BLOG: China PP exports decline but the reason is hardly cause for cheer

John Richardson


SINGAPORE (ICIS)–Click here to see the latest blog post on Asian Chemical Connections by John Richardson.

China’s polypropylene (PP) exports have been declining month-on-month since April this year.

But don’t get too excited. This isn’t the result of a rebound in local demand, but instead down to a sharp decline in overseas PP price premiums over CFR China prices.

In November 2021, the average price premium in the India, Pakistan, Vietnam, Indonesia, Turkey, Peru and Brazil PP markets (all of these countries are in China’s top ten PP export destinations) reached a historic peak of $408/tonne. But in 1-18 November 2022, the premium was just $113/tonne.

China is dragging the rest of the global economy ever-further downwards as China continues to increase its PP supply. As I’ve been warning since last April, there’s a risk that in the process there will be a great equalisation: Global PP and polyethylene (PE) prices falling to China’s very depressed levels.

There is still a long way to go, however. Despite the recent declines, the average price premium for the countries detailed above was $308/tonne between 1 January 2021 and 18 November 2022. This compares with just $55/tonne in 2020.

A question you need to ask yourselves is this: What would overseas PP profitability look like if pricing in other countries and regions fell to Chinese levels? Take a look at the lates northeast Asia (NEA) margins chart in the blog post for guidance. For the week ending 18 November, NEA naphtha-based integrated variable cost PP margins were minus $185/tonne.

We are sorry to be so gloomy but it is what it is. This is the worst downturn we have seen in 25 years analysing this industry.

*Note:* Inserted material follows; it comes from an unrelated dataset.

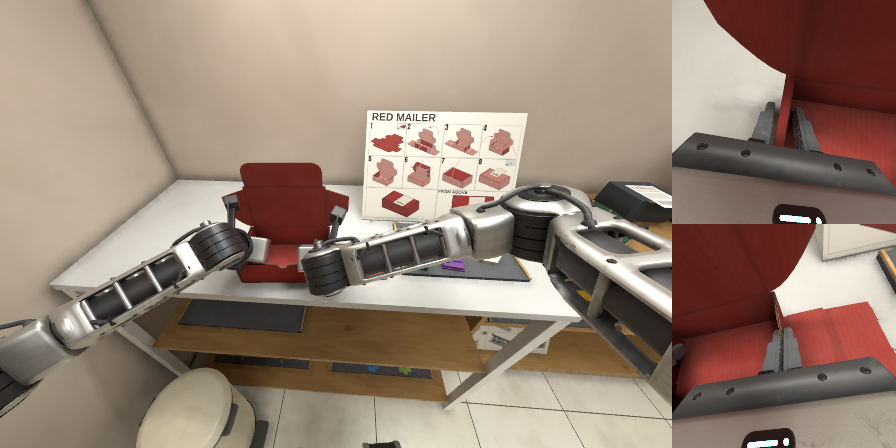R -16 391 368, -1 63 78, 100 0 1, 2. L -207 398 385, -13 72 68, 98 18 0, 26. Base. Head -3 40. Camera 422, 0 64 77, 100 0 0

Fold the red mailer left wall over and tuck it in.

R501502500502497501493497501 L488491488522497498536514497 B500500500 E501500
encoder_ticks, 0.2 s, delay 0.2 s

The key to success in these difficult times is micro management of markets.

“Do I sell more in Turkey, India or China this month or do I instead cut back on overall production?” are the type of decisions you need to get right in order to generate vital revenues or save on feedstock costs with oil prices set to remain very volatile.

Editor’s note: This blog post is an opinion piece. The views expressed are those of the author, and do not necessarily represent those of ICIS.